製品形状によって、様々な形状のピンが使い分けられます。
① 丸エジェクターピン(Straight Pin)
最も一般的で安価なタイプです。加工も穴あけ(ドリル・リーマ)だけで済むため、可能な限りこれを採用します。 先端が細い場合は、座屈を防ぐために根元を太くした「段付きエジェクターピン」を使用します。
② 角ピン・平ピン(Blade Pin)
リブや格子状の部分など、丸ピンを配置できない狭い場所に使う板状のピンです。 丸ピンを平らに削って作りますが、回転止め(キー)が必要になります。
③ スリーブピン(Sleeve Pin)
パイプ状(筒状)のピンです。中に「センターピン(中芯)」を通します。 ボス(円筒状の突起)の先端を突き出す場合、丸ピンだとボスの肉厚部分しか押せず、白化や変形の原因になります。スリーブピンを使えば、ボスの底面全体を均一に押せるため、安定して離型できます。
④ エアエジェクター(Air Poppet Valve)
物理的な棒ではなく、圧縮空気を吹き出して製品を離型させるバルブです。 バケツのような深物容器の場合、底が真空状態になって抜けないことがあります。

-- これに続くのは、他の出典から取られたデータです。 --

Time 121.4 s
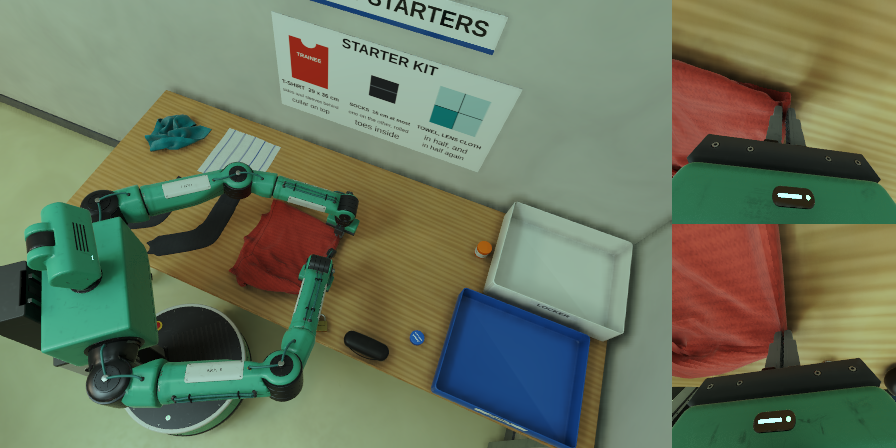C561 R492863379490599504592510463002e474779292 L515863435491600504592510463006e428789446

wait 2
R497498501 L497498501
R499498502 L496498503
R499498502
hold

エアエジェクターで空気を送り込み、真空破壊を行うことでスムーズに離型させます。
4. 設計計算:座屈しない径の選定

エジェクターピンの選定で最も重要なのは「折れないこと(座屈しないこと)」です。 細くて長いピンに強い力がかかると、ポッキーのように簡単に折れます。
離型抵抗力
の計算
まず、製品を金型から引き剥がすのに必要な力(離型力)を計算します。 一般的に以下の式で近似されます。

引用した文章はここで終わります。